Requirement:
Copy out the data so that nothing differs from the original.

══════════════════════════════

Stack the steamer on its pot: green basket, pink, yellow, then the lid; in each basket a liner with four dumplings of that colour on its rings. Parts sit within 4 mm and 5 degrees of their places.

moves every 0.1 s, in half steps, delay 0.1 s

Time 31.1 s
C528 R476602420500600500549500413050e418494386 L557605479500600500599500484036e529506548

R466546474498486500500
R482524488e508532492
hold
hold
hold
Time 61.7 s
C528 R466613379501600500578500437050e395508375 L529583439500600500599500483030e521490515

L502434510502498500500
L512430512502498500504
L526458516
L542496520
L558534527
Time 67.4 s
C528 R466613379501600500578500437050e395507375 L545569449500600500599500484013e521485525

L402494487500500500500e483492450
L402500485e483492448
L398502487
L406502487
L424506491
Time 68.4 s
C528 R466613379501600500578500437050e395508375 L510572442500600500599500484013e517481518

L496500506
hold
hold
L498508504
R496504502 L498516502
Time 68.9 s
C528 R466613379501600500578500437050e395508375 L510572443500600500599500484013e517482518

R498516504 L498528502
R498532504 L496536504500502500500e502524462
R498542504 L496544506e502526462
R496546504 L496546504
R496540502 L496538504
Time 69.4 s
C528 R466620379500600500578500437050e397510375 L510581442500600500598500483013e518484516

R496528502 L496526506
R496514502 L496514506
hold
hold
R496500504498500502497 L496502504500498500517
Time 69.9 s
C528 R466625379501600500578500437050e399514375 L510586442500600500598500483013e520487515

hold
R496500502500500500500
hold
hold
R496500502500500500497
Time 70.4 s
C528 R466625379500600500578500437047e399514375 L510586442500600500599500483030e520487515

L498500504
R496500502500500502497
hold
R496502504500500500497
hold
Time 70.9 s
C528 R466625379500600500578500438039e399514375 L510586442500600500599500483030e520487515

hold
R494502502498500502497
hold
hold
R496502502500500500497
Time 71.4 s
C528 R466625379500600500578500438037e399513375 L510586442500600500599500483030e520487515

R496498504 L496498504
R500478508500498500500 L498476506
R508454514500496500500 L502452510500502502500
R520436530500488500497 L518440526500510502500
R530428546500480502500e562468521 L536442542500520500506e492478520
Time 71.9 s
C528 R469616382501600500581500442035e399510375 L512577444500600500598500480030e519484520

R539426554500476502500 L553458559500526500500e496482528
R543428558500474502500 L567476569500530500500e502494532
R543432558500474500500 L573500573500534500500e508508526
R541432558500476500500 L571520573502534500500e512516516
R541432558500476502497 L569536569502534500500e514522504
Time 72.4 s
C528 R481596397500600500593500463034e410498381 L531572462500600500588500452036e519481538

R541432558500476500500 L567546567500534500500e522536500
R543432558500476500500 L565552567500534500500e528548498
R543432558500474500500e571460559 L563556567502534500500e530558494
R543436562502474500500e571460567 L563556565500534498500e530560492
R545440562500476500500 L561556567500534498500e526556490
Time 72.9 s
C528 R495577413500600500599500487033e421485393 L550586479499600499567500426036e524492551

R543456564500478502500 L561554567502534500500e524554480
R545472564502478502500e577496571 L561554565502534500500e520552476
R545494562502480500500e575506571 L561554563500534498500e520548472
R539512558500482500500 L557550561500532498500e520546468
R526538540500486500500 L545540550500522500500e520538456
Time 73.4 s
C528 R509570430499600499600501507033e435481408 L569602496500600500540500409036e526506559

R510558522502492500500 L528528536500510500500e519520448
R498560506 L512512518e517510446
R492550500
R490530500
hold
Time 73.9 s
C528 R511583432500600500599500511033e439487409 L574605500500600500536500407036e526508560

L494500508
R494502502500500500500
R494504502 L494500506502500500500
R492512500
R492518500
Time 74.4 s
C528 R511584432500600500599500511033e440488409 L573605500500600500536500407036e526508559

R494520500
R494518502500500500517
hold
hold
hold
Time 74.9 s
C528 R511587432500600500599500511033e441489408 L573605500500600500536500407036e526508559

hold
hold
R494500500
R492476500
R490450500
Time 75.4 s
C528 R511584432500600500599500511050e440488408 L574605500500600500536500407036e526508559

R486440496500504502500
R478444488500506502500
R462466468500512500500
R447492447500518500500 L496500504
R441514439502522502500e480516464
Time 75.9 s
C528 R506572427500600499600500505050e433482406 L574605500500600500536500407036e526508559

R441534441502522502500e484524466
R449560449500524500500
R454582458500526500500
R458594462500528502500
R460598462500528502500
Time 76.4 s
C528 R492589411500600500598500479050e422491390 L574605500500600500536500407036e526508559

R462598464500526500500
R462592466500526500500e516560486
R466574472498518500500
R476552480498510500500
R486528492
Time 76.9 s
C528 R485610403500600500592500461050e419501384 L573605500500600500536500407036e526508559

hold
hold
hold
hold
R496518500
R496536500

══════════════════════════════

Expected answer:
Stack the steamer on its pot: green basket, pink, yellow, then the lid; in each basket a liner with four dumplings of that colour on its rings. Parts sit within 4 mm and 5 degrees of their places.

moves every 0.1 s, in half steps, delay 0.1 s

Time 31.1 s
C528 R476602420500600500549500413050e418494386 L557605479500600500599500484036e529506548

R466546474498486500500
R482524488e508532492
hold
hold
hold
Time 61.7 s
C528 R466613379501600500578500437050e395508375 L529583439500600500599500483030e521490515

L502434510502498500500
L512430512502498500504
L526458516
L542496520
L558534527
Time 67.4 s
C528 R466613379501600500578500437050e395507375 L545569449500600500599500484013e521485525

L402494487500500500500e483492450
L402500485e483492448
L398502487
L406502487
L424506491
Time 68.4 s
C528 R466613379501600500578500437050e395508375 L510572442500600500599500484013e517481518

L496500506
hold
hold
L498508504
R496504502 L498516502
Time 68.9 s
C528 R466613379501600500578500437050e395508375 L510572443500600500599500484013e517482518

R498516504 L498528502
R498532504 L496536504500502500500e502524462
R498542504 L496544506e502526462
R496546504 L496546504
R496540502 L496538504
Time 69.4 s
C528 R466620379500600500578500437050e397510375 L510581442500600500598500483013e518484516

R496528502 L496526506
R496514502 L496514506
hold
hold
R496500504498500502497 L496502504500498500517
Time 69.9 s
C528 R466625379501600500578500437050e399514375 L510586442500600500598500483013e520487515

hold
R496500502500500500500
hold
hold
R496500502500500500497
Time 70.4 s
C528 R466625379500600500578500437047e399514375 L510586442500600500599500483030e520487515

L498500504
R496500502500500502497
hold
R496502504500500500497
hold
Time 70.9 s
C528 R466625379500600500578500438039e399514375 L510586442500600500599500483030e520487515

hold
R494502502498500502497
hold
hold
R496502502500500500497
Time 71.4 s
C528 R466625379500600500578500438037e399513375 L510586442500600500599500483030e520487515

R496498504 L496498504
R500478508500498500500 L498476506
R508454514500496500500 L502452510500502502500
R520436530500488500497 L518440526500510502500
R530428546500480502500e562468521 L536442542500520500506e492478520
Time 71.9 s
C528 R469616382501600500581500442035e399510375 L512577444500600500598500480030e519484520

R539426554500476502500 L553458559500526500500e496482528
R543428558500474502500 L567476569500530500500e502494532
R543432558500474500500 L573500573500534500500e508508526
R541432558500476500500 L571520573502534500500e512516516
R541432558500476502497 L569536569502534500500e514522504
Time 72.4 s
C528 R481596397500600500593500463034e410498381 L531572462500600500588500452036e519481538

R541432558500476500500 L567546567500534500500e522536500
R543432558500476500500 L565552567500534500500e528548498
R543432558500474500500e571460559 L563556567502534500500e530558494
R543436562502474500500e571460567 L563556565500534498500e530560492
R545440562500476500500 L561556567500534498500e526556490
Time 72.9 s
C528 R495577413500600500599500487033e421485393 L550586479499600499567500426036e524492551

R543456564500478502500 L561554567502534500500e524554480
R545472564502478502500e577496571 L561554565502534500500e520552476
R545494562502480500500e575506571 L561554563500534498500e520548472
R539512558500482500500 L557550561500532498500e520546468
R526538540500486500500 L545540550500522500500e520538456
Time 73.4 s
C528 R509570430499600499600501507033e435481408 L569602496500600500540500409036e526506559

R510558522502492500500 L528528536500510500500e519520448
R498560506 L512512518e517510446
R492550500
R490530500
hold
Time 73.9 s
C528 R511583432500600500599500511033e439487409 L574605500500600500536500407036e526508560

L494500508
R494502502500500500500
R494504502 L494500506502500500500
R492512500
R492518500
Time 74.4 s
C528 R511584432500600500599500511033e440488409 L573605500500600500536500407036e526508559

R494520500
R494518502500500500517
hold
hold
hold
Time 74.9 s
C528 R511587432500600500599500511033e441489408 L573605500500600500536500407036e526508559

hold
hold
R494500500
R492476500
R490450500
Time 75.4 s
C528 R511584432500600500599500511050e440488408 L574605500500600500536500407036e526508559

R486440496500504502500
R478444488500506502500
R462466468500512500500
R447492447500518500500 L496500504
R441514439502522502500e480516464
Time 75.9 s
C528 R506572427500600499600500505050e433482406 L574605500500600500536500407036e526508559

R441534441502522502500e484524466
R449560449500524500500
R454582458500526500500
R458594462500528502500
R460598462500528502500
Time 76.4 s
C528 R492589411500600500598500479050e422491390 L574605500500600500536500407036e526508559

R462598464500526500500
R462592466500526500500e516560486
R466574472498518500500
R476552480498510500500
R486528492
Time 76.9 s
C528 R485610403500600500592500461050e419501384 L573605500500600500536500407036e526508559

hold
hold
hold
hold
R496518500
R496536500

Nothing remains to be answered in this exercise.